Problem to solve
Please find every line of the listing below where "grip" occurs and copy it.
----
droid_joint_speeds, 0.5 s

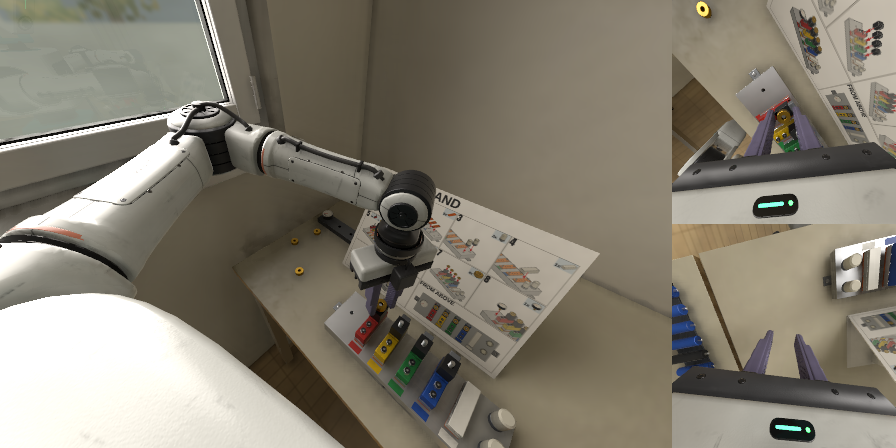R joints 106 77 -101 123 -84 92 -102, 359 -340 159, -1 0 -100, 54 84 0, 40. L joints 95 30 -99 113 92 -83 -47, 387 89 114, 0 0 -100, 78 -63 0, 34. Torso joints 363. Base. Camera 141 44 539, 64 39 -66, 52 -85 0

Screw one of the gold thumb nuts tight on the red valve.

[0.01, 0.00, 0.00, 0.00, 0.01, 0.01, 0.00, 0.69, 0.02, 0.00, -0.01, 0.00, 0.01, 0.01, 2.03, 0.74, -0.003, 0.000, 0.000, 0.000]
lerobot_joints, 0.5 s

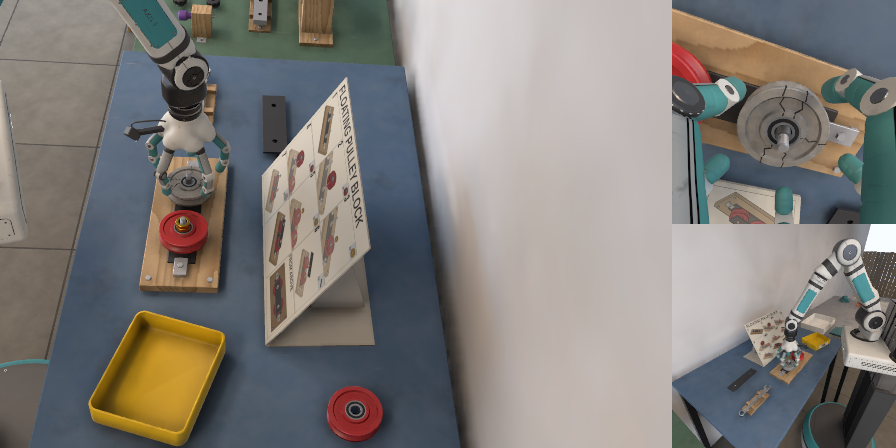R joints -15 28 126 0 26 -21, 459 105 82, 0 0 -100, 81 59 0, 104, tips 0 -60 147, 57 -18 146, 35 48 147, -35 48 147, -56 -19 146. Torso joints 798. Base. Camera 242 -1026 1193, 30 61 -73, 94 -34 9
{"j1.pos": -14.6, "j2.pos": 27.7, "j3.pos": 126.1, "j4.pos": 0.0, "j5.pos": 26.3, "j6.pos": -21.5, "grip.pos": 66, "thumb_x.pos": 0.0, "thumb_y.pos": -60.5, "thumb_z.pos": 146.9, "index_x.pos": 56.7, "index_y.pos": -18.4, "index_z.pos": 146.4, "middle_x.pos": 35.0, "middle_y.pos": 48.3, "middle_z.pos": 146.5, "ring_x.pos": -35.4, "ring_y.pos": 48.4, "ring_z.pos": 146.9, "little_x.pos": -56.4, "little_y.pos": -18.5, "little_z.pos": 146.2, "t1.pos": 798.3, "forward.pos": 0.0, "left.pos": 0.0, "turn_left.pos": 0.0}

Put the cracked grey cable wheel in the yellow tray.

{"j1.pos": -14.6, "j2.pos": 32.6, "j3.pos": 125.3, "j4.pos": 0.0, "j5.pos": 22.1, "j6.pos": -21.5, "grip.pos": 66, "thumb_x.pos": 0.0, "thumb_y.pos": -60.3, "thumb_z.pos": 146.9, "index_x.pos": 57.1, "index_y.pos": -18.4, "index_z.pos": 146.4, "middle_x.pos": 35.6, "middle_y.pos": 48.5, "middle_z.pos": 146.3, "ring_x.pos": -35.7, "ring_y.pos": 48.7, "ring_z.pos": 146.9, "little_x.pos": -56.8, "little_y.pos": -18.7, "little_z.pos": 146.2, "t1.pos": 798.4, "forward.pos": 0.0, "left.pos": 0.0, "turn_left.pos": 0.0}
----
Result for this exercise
{"j1.pos": -14.6, "j2.pos": 27.7, "j3.pos": 126.1, "j4.pos": 0.0, "j5.pos": 26.3, "j6.pos": -21.5, "grip.pos": 66, "thumb_x.pos": 0.0, "thumb_y.pos": -60.5, "thumb_z.pos": 146.9, "index_x.pos": 56.7, "index_y.pos": -18.4, "index_z.pos": 146.4, "middle_x.pos": 35.0, "middle_y.pos": 48.3, "middle_z.pos": 146.5, "ring_x.pos": -35.4, "ring_y.pos": 48.4, "ring_z.pos": 146.9, "little_x.pos": -56.4, "little_y.pos": -18.5, "little_z.pos": 146.2, "t1.pos": 798.3, "forward.pos": 0.0, "left.pos": 0.0, "turn_left.pos": 0.0}
{"j1.pos": -14.6, "j2.pos": 32.6, "j3.pos": 125.3, "j4.pos": 0.0, "j5.pos": 22.1, "j6.pos": -21.5, "grip.pos": 66, "thumb_x.pos": 0.0, "thumb_y.pos": -60.3, "thumb_z.pos": 146.9, "index_x.pos": 57.1, "index_y.pos": -18.4, "index_z.pos": 146.4, "middle_x.pos": 35.6, "middle_y.pos": 48.5, "middle_z.pos": 146.3, "ring_x.pos": -35.7, "ring_y.pos": 48.7, "ring_z.pos": 146.9, "little_x.pos": -56.8, "little_y.pos": -18.7, "little_z.pos": 146.2, "t1.pos": 798.4, "forward.pos": 0.0, "left.pos": 0.0, "turn_left.pos": 0.0}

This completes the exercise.